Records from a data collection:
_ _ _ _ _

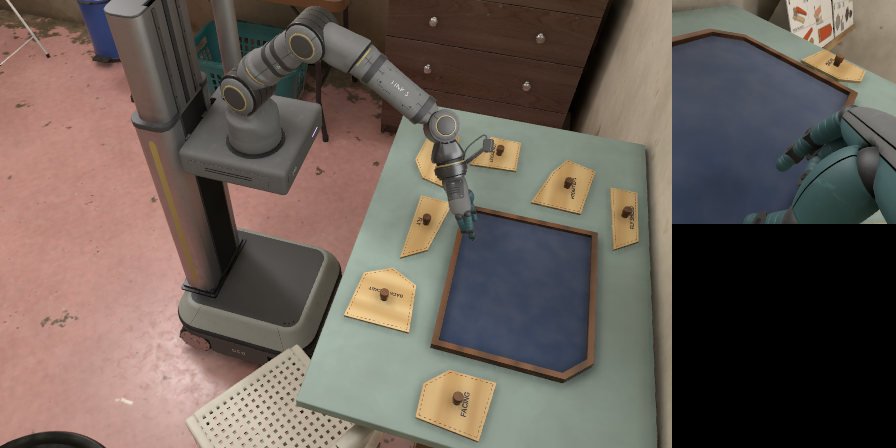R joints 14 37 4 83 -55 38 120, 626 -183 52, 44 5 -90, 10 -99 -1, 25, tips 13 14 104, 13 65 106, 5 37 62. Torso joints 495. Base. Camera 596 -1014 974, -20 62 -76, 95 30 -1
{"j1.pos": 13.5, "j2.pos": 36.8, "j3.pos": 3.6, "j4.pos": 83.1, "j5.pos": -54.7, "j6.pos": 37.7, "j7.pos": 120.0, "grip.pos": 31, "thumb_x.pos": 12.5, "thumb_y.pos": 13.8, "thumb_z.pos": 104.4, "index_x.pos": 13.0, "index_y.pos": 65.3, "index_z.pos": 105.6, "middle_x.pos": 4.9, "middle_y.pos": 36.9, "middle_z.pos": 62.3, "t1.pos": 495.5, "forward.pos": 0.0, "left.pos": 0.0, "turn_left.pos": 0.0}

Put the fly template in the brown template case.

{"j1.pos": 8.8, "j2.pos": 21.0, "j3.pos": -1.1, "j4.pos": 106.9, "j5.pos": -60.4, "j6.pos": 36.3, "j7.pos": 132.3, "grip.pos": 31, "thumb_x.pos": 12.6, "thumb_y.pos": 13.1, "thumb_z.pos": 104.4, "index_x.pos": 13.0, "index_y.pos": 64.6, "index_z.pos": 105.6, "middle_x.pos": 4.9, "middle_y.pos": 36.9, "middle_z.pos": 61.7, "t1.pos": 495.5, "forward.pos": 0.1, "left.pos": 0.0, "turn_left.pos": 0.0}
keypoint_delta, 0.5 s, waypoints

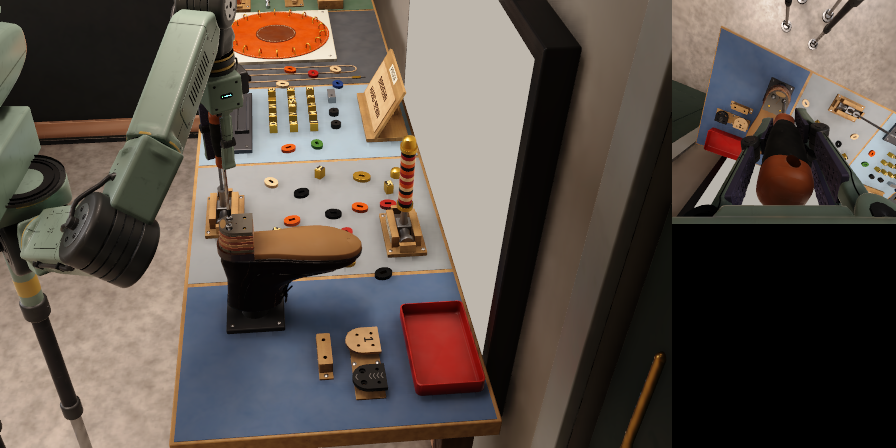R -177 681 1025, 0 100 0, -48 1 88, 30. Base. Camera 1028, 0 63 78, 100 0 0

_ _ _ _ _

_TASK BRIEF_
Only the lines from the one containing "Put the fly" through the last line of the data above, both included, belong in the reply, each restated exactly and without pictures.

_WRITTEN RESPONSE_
Put the fly template in the brown template case.

{"j1.pos": 8.8, "j2.pos": 21.0, "j3.pos": -1.1, "j4.pos": 106.9, "j5.pos": -60.4, "j6.pos": 36.3, "j7.pos": 132.3, "grip.pos": 31, "thumb_x.pos": 12.6, "thumb_y.pos": 13.1, "thumb_z.pos": 104.4, "index_x.pos": 13.0, "index_y.pos": 64.6, "index_z.pos": 105.6, "middle_x.pos": 4.9, "middle_y.pos": 36.9, "middle_z.pos": 61.7, "t1.pos": 495.5, "forward.pos": 0.1, "left.pos": 0.0, "turn_left.pos": 0.0}
keypoint_delta, 0.5 s, waypoints

R -177 681 1025, 0 100 0, -48 1 88, 30. Base. Camera 1028, 0 63 78, 100 0 0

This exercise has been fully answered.